Header names are matched case-insensitively. The github-copilot provider automatically sets Copilot-Integration-Id: copilot-developer-cli — see the GitHub Copilot provider page for details.

Examples by Provider

models:
  # OpenAI
  gpt:
    provider: openai
    model: gpt-5

  # Anthropic
  claude:
    provider: anthropic
    model: claude-sonnet-4-5
    max_tokens: 64000

  # Google Gemini
  gemini:
    provider: google
    model: gemini-3.5-flash
    temperature: 0.5

  # AWS Bedrock
  bedrock:
    provider: amazon-bedrock
    model: global.anthropic.claude-sonnet-4-5-20250929-v1:0
    provider_opts:
      region: us-east-1

  # Docker Model Runner (local)
  local:
    provider: dmr
    model: ai/qwen3
    max_tokens: 8192

For detailed provider setup, see the Model Providers section.

Custom Endpoints

Use base_url to point to custom or self-hosted endpoints:

models:
  # Azure OpenAI
  azure_gpt:
    provider: openai
    model: gpt-4o
    base_url: https://my-resource.openai.azure.com/openai/deployments/gpt-4o
    token_key: AZURE_OPENAI_API_KEY

  # Self-hosted vLLM
  local_llama:
    provider: openai # vLLM is OpenAI-compatible
    model: meta-llama/Llama-3.2-3B-Instruct
    base_url: http://localhost:8000/v1

  # Proxy or gateway
  proxied:
    provider: openai
    model: gpt-4o
    base_url: https://proxy.internal.company.com/openai/v1
    token_key: INTERNAL_API_KEY

See Local Models for more examples of custom endpoints.
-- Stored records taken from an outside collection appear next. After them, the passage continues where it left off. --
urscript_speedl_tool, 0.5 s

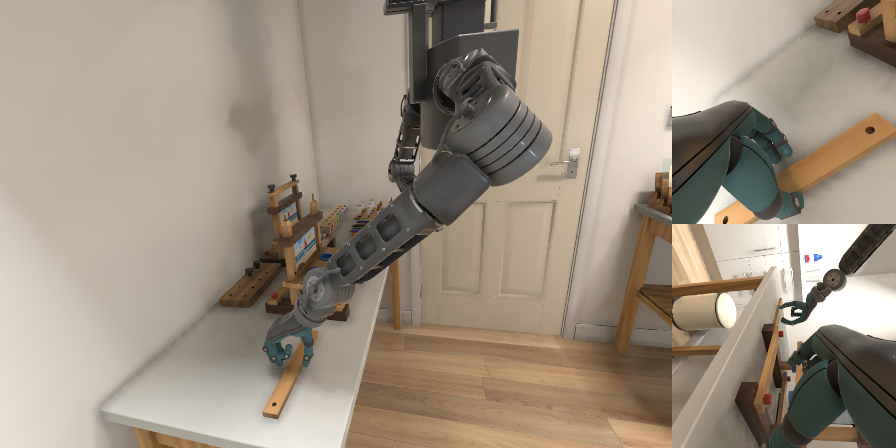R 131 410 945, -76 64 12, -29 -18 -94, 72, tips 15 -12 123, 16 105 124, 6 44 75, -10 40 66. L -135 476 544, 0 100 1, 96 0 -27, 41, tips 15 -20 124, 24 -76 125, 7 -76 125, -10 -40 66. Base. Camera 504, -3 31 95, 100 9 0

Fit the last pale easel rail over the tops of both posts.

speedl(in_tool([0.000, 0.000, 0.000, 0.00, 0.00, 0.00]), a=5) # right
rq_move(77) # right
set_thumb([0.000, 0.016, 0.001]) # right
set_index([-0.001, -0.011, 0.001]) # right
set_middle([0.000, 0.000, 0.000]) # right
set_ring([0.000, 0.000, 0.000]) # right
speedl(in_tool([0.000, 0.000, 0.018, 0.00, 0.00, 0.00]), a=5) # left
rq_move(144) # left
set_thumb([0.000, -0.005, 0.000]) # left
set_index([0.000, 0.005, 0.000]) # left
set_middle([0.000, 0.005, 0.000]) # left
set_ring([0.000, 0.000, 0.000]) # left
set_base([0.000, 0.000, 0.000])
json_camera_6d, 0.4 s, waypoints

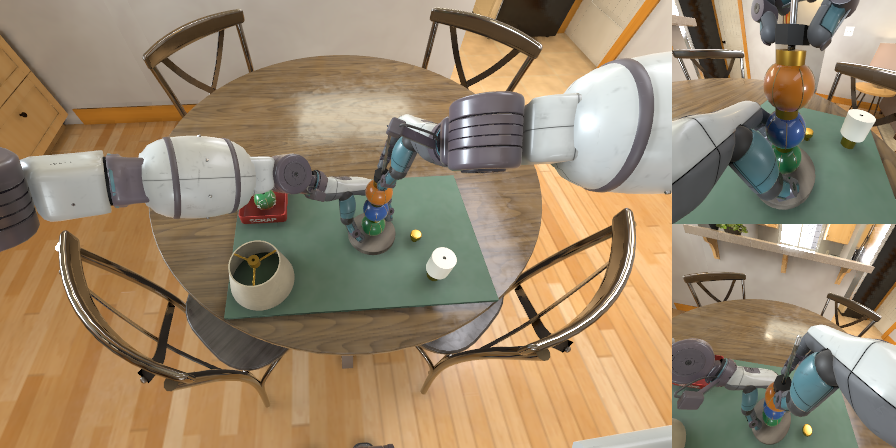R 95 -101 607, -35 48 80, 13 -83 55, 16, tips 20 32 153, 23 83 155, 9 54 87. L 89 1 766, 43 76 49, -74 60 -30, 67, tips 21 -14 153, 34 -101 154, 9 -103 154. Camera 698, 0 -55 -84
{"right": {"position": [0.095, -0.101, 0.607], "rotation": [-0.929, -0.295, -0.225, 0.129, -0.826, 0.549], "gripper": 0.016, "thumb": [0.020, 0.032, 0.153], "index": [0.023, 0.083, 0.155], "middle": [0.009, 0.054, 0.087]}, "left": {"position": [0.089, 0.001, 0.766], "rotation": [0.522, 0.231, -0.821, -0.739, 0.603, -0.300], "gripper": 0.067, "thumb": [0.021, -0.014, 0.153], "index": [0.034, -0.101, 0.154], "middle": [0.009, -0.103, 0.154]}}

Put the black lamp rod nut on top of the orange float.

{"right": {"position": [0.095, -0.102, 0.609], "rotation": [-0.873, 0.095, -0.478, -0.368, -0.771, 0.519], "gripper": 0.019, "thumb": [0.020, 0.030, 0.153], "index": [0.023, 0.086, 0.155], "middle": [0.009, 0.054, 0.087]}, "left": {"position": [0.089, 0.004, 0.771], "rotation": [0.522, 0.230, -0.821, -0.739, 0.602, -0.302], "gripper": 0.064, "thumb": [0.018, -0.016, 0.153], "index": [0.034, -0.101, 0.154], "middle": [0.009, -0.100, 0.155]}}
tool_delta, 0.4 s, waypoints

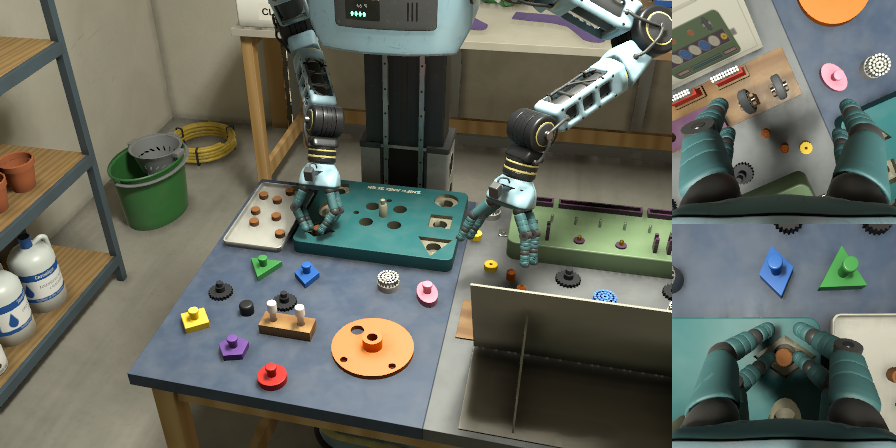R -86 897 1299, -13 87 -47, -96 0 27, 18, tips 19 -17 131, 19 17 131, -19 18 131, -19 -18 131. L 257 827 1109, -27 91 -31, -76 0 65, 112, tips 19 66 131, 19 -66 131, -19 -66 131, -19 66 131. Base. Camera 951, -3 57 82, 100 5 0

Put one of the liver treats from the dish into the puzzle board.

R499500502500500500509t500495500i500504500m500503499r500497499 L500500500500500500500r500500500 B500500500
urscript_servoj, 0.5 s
Inheriting from Provider Definitions

Models can reference a named provider to inherit shared defaults. Model-level settings always take precedence:

providers:
  my_anthropic:
    provider: anthropic
    token_key: MY_ANTHROPIC_KEY
    max_tokens: 16384
    thinking_budget: 8192
    temperature: 0.5

models:
  claude:
    provider: my_anthropic
    model: claude-sonnet-4-5
    # Inherits max_tokens, thinking_budget, temperature from provider

  claude_fast:
    provider: my_anthropic
    model: claude-haiku-4-5
    thinking_budget: 1024  # Overrides provider default

See Provider Definitions for the full list of inheritable properties.